We catch Ruusa Vuori after winning the Näytös23 Award during Fashion in Helsinki.
By JOHAN MAGNUSSON
May 30, 2023
Last Friday, the 24-year-old Finn presented her BA collection at Aalto University’s reputable graduation show, Näytös 23. Afterwards, she was announced best in class, literally, and won the Näytös award for the best collection.
— I’ve worked with this for a little bit over a year and now, I’m overwhelmed and so grateful, she said right afterwards.
In her collection, Vuori is breaking away from the physical outlines of the body and liberation from the self. With a background in dancing, she values how it feels to be in the garment, how it senses the skin, how it moves, and how one moves in it.

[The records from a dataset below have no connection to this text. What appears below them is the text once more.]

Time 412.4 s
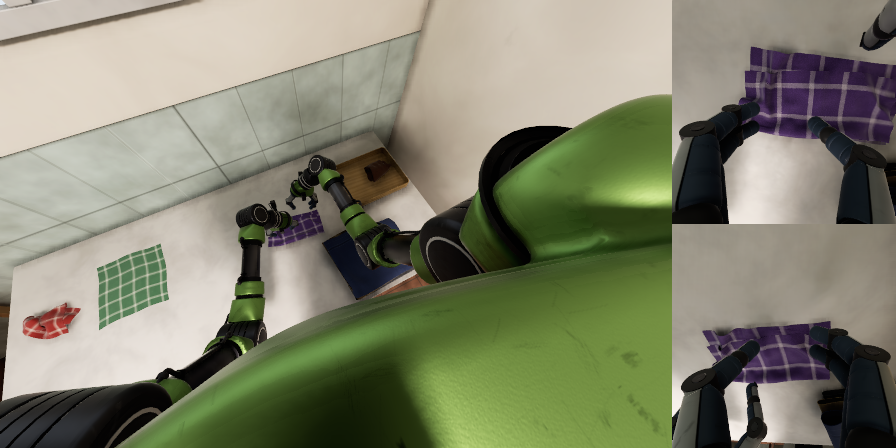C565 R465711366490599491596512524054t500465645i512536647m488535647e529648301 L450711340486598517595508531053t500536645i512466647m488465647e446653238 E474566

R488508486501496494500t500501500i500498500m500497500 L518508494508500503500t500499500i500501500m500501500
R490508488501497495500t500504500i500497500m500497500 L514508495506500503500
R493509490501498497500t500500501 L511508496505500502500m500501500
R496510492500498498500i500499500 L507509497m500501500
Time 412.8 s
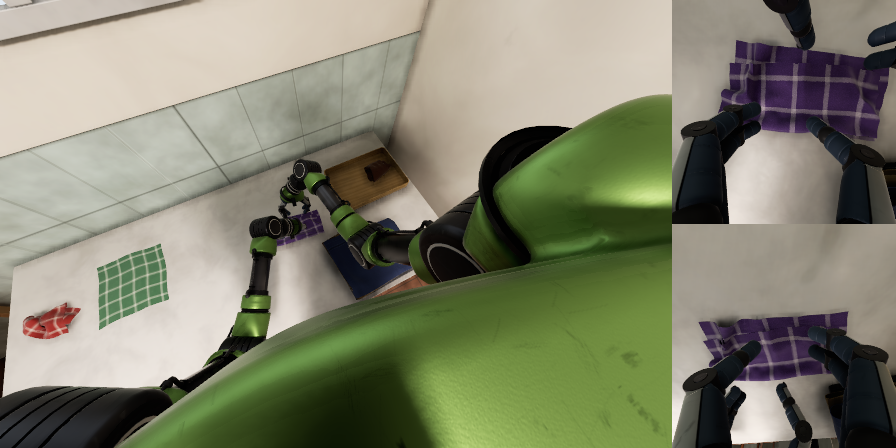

— I think a piece of garment is a gesture that evokes a sensory experience. My work has developed by experimenting, with a process where one’s body is the subject. I have tried to listen, analyze, and illustrate the information the body-subject has internalised and present it in a wearable form.
And what can you say about the styles that you showed at the catwalk?
— I love doing things by hand, so that was a big part of the process, she explains. And for me, the inspiration came from the terms embodied knowledge, which was one of the starting points, and expanded personal space. Some of them are handmade and yes, that’s a very important and big part for me in the process, The rest is deadstock, so no new materials are used.
Which one is your favourite piece?
— The one with the toes peeking outon the hem. It’s one of the earliest ones and I feel there is something very special about still loving my work after a while, plus the simplicity — and a bit of fun. The pieces, such as the last one, are a lot about safety and feeling secure because the balanced weight makes you feel very secure and safe and you have your own space, which is only for you.
The fragile linen threads planted, grown, lured, and spun by her great-grandmother are linked to the designer’s own bodily experience.
— The hypnotic rhythm of the handwork while weaving, knitting, cutting, and sewing has deepened my relationship with both inherited and newly acquired materials.